2013年06月17日 01時02分43秒 | 日記風&ささやかな思索・批評
 先ほど今回の旅行の印象の第一回目をアップし終えたが、これを最後まで続けるとこれは大変な作業量になる。
 ちょっとあせっている。

 旅行で経験したことをまとめたいという気持ちもまだ強い。資料の準備等で時間がつぶれたから明日からは多少は楽になるが‥。続けられるだろうか、少々心もとない。対馬をあと1回、壱岐を2回、九州国立博物館等で1回位を頭の中に思い描いている。果たしてそのとおりにできるだろうか。

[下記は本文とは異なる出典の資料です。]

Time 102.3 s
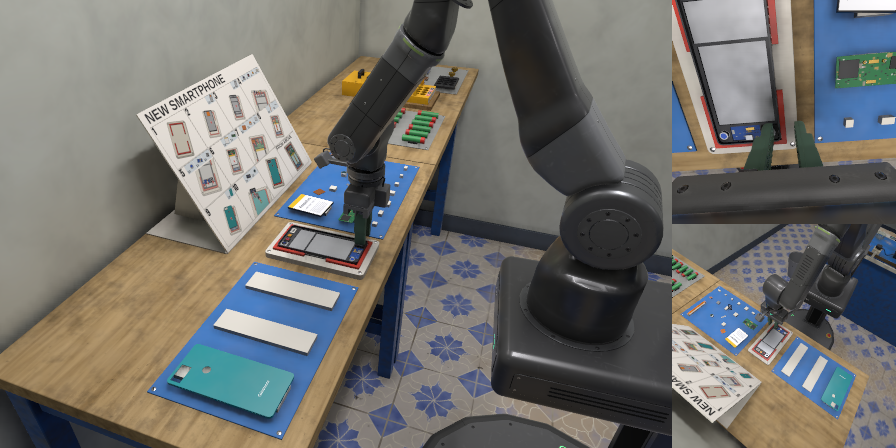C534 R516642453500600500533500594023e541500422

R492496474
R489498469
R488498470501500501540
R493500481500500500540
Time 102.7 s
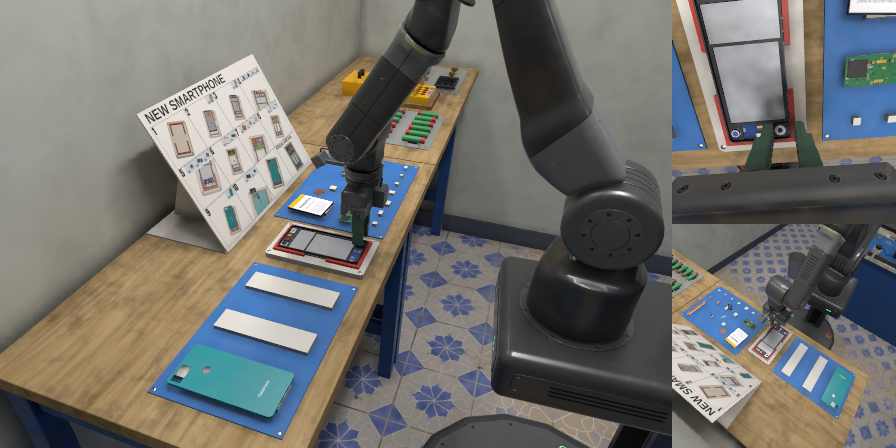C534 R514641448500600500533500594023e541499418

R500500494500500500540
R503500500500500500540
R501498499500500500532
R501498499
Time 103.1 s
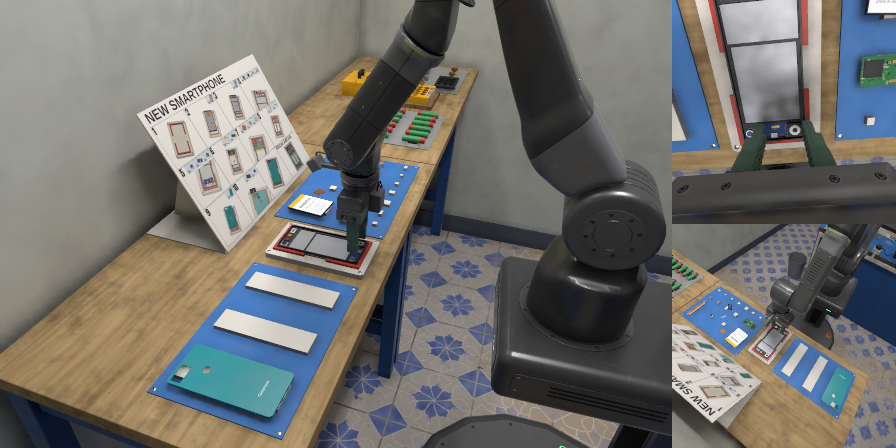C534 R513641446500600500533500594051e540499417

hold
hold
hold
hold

 まぁ義務ではないから途中でお手上げになっても、怒りのコメントは無しにして欲しいと、願うしかない。
 本日も一日外出の予定はないので、対馬は何とか本日中に終わりそう。明日・明後日が、退職者会の幹事会、講座で午後がうまっている。午前中にアップできるだけのゆとりがあればうれしいのだが‥。明々後日も友人に会う予定。

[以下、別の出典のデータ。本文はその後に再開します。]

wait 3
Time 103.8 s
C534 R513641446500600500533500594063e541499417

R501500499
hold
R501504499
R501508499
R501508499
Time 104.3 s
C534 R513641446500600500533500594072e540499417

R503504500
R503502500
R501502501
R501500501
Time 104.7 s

 実は先ほど計算したら、この旅行中7日間で合計214,515歩も歩いている。一日平均30,645歩となった。毎日平均20キロメートル、7日で140キロメートル歩いたことになる。これはさすがに後から効いてくる。江戸時代の旅人はもっと歩いたそうだから、自慢にしてはいけないが、自分なりには「よしよし」という気持ちである。
 昨日は腰から下が何となく筋肉痛。といってもつらい筋肉痛ではなく、何となくだるいという感じに近い。昨晩は寝ながら足を勝手に屈伸していたようだ。足を少し上げて寝るために厚めの座布団を二つ折りにして踵を乗せて寝ているが、その座布団を足元にベッドから蹴落としていた。昨日今日はまったくの休養日にしたい。

 購入した焼酎とぐい呑みの使用は、まだだ。これは明後日以降になりそう。心ははやっても、まずは今飲んでいる焼酎を空にしてから出ないと、新規開封のお許しが出ない。
 とりあえず、ぐい呑みの写真は掲載しておこう。2625円の割には立派な箱に入っていてちゃんと作者名も入っている。